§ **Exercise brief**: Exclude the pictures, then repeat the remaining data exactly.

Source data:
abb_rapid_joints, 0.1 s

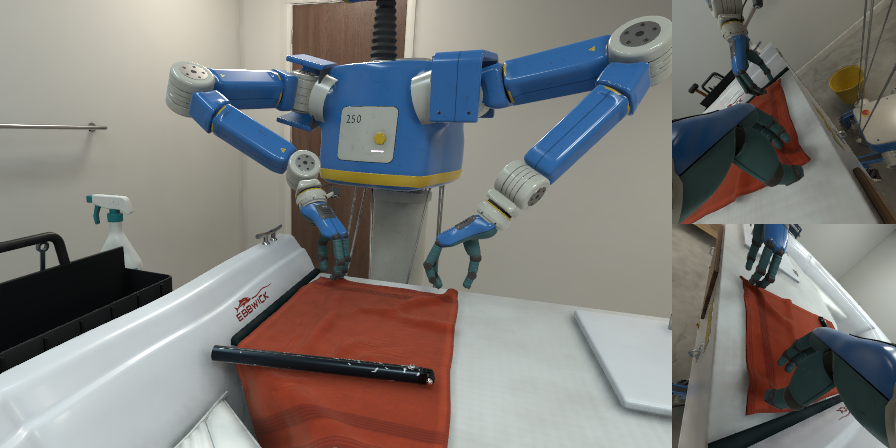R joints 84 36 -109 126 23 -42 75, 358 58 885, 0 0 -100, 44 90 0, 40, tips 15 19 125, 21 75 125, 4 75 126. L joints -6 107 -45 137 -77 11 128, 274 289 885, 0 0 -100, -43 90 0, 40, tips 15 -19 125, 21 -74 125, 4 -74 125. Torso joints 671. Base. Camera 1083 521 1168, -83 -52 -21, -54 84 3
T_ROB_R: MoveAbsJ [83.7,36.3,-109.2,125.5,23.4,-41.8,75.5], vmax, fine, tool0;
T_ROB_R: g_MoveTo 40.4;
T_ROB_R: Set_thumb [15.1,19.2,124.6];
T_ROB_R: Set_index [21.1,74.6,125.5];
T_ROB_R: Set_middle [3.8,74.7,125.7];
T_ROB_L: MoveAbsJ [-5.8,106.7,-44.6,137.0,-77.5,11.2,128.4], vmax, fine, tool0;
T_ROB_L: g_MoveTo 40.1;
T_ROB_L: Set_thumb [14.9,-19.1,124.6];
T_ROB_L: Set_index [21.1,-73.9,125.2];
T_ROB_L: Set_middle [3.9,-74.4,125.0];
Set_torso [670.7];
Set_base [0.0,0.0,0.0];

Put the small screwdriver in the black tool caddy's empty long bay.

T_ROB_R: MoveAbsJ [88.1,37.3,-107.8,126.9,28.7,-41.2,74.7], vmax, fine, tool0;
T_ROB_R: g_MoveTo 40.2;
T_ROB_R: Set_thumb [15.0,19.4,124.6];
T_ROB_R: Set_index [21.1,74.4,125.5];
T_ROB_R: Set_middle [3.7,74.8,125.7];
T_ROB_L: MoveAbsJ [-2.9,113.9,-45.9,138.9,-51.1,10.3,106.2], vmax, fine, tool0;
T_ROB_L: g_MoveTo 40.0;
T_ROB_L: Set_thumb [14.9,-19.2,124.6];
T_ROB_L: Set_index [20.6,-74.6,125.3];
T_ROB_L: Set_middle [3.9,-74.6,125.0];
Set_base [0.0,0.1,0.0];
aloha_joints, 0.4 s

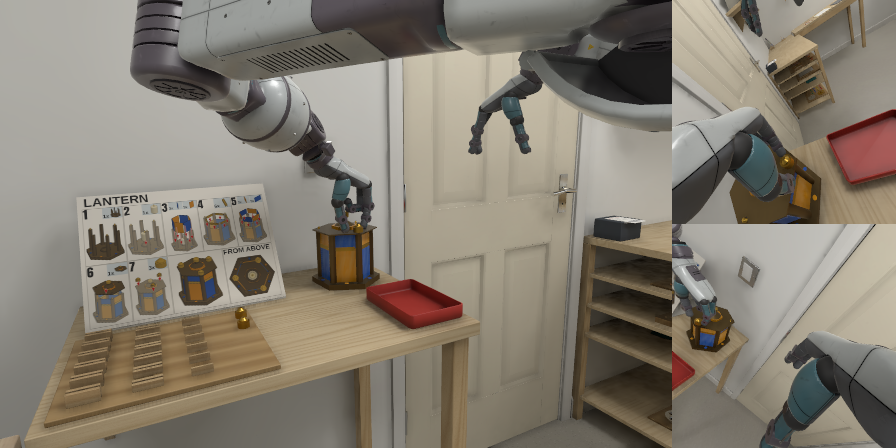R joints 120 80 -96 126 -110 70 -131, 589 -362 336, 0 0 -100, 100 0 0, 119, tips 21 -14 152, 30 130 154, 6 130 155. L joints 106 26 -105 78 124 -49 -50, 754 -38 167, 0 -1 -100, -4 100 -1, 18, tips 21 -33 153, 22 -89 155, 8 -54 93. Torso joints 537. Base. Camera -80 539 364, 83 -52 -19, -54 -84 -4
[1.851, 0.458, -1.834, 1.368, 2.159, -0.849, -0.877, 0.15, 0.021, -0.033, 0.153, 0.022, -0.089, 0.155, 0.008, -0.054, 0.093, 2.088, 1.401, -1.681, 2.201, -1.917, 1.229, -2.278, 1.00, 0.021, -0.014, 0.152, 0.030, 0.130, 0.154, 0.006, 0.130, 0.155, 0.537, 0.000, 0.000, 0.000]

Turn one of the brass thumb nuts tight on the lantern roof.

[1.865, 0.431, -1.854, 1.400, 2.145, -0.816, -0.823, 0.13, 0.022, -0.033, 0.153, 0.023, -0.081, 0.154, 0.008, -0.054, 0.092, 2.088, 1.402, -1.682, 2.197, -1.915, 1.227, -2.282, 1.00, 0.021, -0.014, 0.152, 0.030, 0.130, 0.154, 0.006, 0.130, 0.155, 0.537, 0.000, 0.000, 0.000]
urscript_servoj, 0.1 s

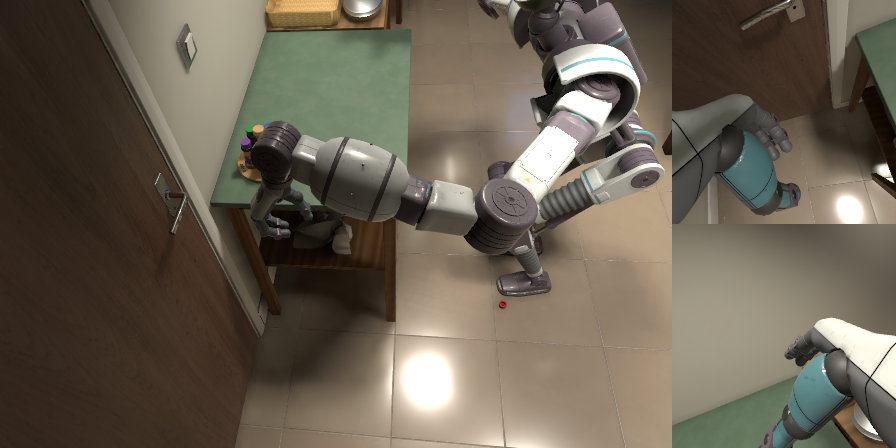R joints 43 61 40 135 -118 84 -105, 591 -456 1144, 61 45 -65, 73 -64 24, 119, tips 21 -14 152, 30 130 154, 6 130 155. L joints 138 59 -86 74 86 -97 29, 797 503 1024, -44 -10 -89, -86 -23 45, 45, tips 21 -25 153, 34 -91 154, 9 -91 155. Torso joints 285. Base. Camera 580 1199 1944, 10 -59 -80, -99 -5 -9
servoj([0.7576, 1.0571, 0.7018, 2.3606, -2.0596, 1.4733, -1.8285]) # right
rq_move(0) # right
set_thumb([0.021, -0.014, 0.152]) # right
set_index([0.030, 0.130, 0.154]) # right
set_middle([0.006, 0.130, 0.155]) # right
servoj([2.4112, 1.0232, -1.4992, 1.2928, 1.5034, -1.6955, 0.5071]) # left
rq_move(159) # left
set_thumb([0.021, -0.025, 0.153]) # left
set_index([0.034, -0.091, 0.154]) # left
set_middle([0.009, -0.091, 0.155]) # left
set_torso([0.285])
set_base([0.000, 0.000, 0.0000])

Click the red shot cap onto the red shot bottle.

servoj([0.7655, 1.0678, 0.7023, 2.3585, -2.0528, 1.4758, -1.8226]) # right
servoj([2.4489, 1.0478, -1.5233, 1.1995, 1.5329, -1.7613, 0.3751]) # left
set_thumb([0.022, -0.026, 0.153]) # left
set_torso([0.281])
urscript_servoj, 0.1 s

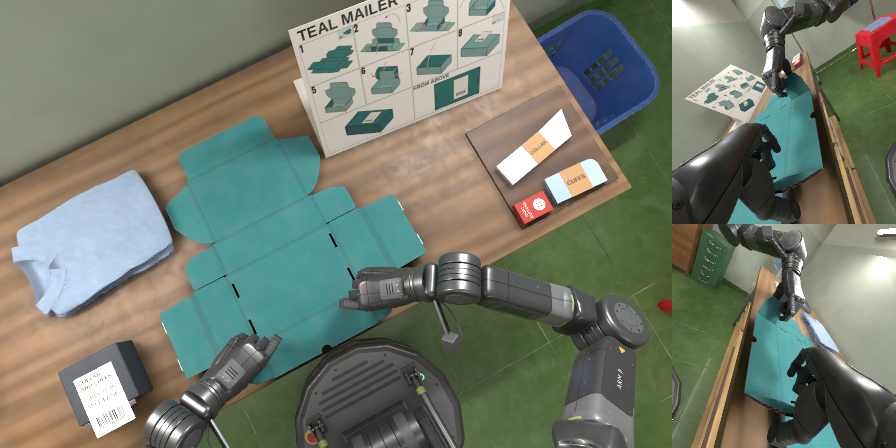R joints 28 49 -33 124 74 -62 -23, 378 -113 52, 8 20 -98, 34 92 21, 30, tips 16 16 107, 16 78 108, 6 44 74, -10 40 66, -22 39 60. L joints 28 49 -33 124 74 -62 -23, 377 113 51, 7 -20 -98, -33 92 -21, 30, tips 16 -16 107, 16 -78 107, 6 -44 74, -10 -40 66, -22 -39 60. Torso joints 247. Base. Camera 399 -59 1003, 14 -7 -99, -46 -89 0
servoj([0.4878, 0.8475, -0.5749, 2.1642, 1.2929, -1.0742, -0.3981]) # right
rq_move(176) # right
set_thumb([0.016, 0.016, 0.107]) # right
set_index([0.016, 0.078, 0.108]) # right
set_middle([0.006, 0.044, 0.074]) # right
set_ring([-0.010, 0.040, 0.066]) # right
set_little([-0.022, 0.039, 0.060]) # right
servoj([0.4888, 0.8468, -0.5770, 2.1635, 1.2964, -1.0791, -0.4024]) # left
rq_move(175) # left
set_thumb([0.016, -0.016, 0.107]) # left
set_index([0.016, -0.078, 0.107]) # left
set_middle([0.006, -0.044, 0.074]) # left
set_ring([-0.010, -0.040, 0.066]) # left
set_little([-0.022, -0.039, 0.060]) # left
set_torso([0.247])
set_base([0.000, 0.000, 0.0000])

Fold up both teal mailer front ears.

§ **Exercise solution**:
abb_rapid_joints, 0.1 s

R joints 84 36 -109 126 23 -42 75, 358 58 885, 0 0 -100, 44 90 0, 40, tips 15 19 125, 21 75 125, 4 75 126. L joints -6 107 -45 137 -77 11 128, 274 289 885, 0 0 -100, -43 90 0, 40, tips 15 -19 125, 21 -74 125, 4 -74 125. Torso joints 671. Base. Camera 1083 521 1168, -83 -52 -21, -54 84 3
T_ROB_R: MoveAbsJ [83.7,36.3,-109.2,125.5,23.4,-41.8,75.5], vmax, fine, tool0;
T_ROB_R: g_MoveTo 40.4;
T_ROB_R: Set_thumb [15.1,19.2,124.6];
T_ROB_R: Set_index [21.1,74.6,125.5];
T_ROB_R: Set_middle [3.8,74.7,125.7];
T_ROB_L: MoveAbsJ [-5.8,106.7,-44.6,137.0,-77.5,11.2,128.4], vmax, fine, tool0;
T_ROB_L: g_MoveTo 40.1;
T_ROB_L: Set_thumb [14.9,-19.1,124.6];
T_ROB_L: Set_index [21.1,-73.9,125.2];
T_ROB_L: Set_middle [3.9,-74.4,125.0];
Set_torso [670.7];
Set_base [0.0,0.0,0.0];

Put the small screwdriver in the black tool caddy's empty long bay.

T_ROB_R: MoveAbsJ [88.1,37.3,-107.8,126.9,28.7,-41.2,74.7], vmax, fine, tool0;
T_ROB_R: g_MoveTo 40.2;
T_ROB_R: Set_thumb [15.0,19.4,124.6];
T_ROB_R: Set_index [21.1,74.4,125.5];
T_ROB_R: Set_middle [3.7,74.8,125.7];
T_ROB_L: MoveAbsJ [-2.9,113.9,-45.9,138.9,-51.1,10.3,106.2], vmax, fine, tool0;
T_ROB_L: g_MoveTo 40.0;
T_ROB_L: Set_thumb [14.9,-19.2,124.6];
T_ROB_L: Set_index [20.6,-74.6,125.3];
T_ROB_L: Set_middle [3.9,-74.6,125.0];
Set_base [0.0,0.1,0.0];
aloha_joints, 0.4 s

R joints 120 80 -96 126 -110 70 -131, 589 -362 336, 0 0 -100, 100 0 0, 119, tips 21 -14 152, 30 130 154, 6 130 155. L joints 106 26 -105 78 124 -49 -50, 754 -38 167, 0 -1 -100, -4 100 -1, 18, tips 21 -33 153, 22 -89 155, 8 -54 93. Torso joints 537. Base. Camera -80 539 364, 83 -52 -19, -54 -84 -4
[1.851, 0.458, -1.834, 1.368, 2.159, -0.849, -0.877, 0.15, 0.021, -0.033, 0.153, 0.022, -0.089, 0.155, 0.008, -0.054, 0.093, 2.088, 1.401, -1.681, 2.201, -1.917, 1.229, -2.278, 1.00, 0.021, -0.014, 0.152, 0.030, 0.130, 0.154, 0.006, 0.130, 0.155, 0.537, 0.000, 0.000, 0.000]

Turn one of the brass thumb nuts tight on the lantern roof.

[1.865, 0.431, -1.854, 1.400, 2.145, -0.816, -0.823, 0.13, 0.022, -0.033, 0.153, 0.023, -0.081, 0.154, 0.008, -0.054, 0.092, 2.088, 1.402, -1.682, 2.197, -1.915, 1.227, -2.282, 1.00, 0.021, -0.014, 0.152, 0.030, 0.130, 0.154, 0.006, 0.130, 0.155, 0.537, 0.000, 0.000, 0.000]
urscript_servoj, 0.1 s

R joints 43 61 40 135 -118 84 -105, 591 -456 1144, 61 45 -65, 73 -64 24, 119, tips 21 -14 152, 30 130 154, 6 130 155. L joints 138 59 -86 74 86 -97 29, 797 503 1024, -44 -10 -89, -86 -23 45, 45, tips 21 -25 153, 34 -91 154, 9 -91 155. Torso joints 285. Base. Camera 580 1199 1944, 10 -59 -80, -99 -5 -9
servoj([0.7576, 1.0571, 0.7018, 2.3606, -2.0596, 1.4733, -1.8285]) # right
rq_move(0) # right
set_thumb([0.021, -0.014, 0.152]) # right
set_index([0.030, 0.130, 0.154]) # right
set_middle([0.006, 0.130, 0.155]) # right
servoj([2.4112, 1.0232, -1.4992, 1.2928, 1.5034, -1.6955, 0.5071]) # left
rq_move(159) # left
set_thumb([0.021, -0.025, 0.153]) # left
set_index([0.034, -0.091, 0.154]) # left
set_middle([0.009, -0.091, 0.155]) # left
set_torso([0.285])
set_base([0.000, 0.000, 0.0000])

Click the red shot cap onto the red shot bottle.

servoj([0.7655, 1.0678, 0.7023, 2.3585, -2.0528, 1.4758, -1.8226]) # right
servoj([2.4489, 1.0478, -1.5233, 1.1995, 1.5329, -1.7613, 0.3751]) # left
set_thumb([0.022, -0.026, 0.153]) # left
set_torso([0.281])
urscript_servoj, 0.1 s

R joints 28 49 -33 124 74 -62 -23, 378 -113 52, 8 20 -98, 34 92 21, 30, tips 16 16 107, 16 78 108, 6 44 74, -10 40 66, -22 39 60. L joints 28 49 -33 124 74 -62 -23, 377 113 51, 7 -20 -98, -33 92 -21, 30, tips 16 -16 107, 16 -78 107, 6 -44 74, -10 -40 66, -22 -39 60. Torso joints 247. Base. Camera 399 -59 1003, 14 -7 -99, -46 -89 0
servoj([0.4878, 0.8475, -0.5749, 2.1642, 1.2929, -1.0742, -0.3981]) # right
rq_move(176) # right
set_thumb([0.016, 0.016, 0.107]) # right
set_index([0.016, 0.078, 0.108]) # right
set_middle([0.006, 0.044, 0.074]) # right
set_ring([-0.010, 0.040, 0.066]) # right
set_little([-0.022, 0.039, 0.060]) # right
servoj([0.4888, 0.8468, -0.5770, 2.1635, 1.2964, -1.0791, -0.4024]) # left
rq_move(175) # left
set_thumb([0.016, -0.016, 0.107]) # left
set_index([0.016, -0.078, 0.107]) # left
set_middle([0.006, -0.044, 0.074]) # left
set_ring([-0.010, -0.040, 0.066]) # left
set_little([-0.022, -0.039, 0.060]) # left
set_torso([0.247])
set_base([0.000, 0.000, 0.0000])

Fold up both teal mailer front ears.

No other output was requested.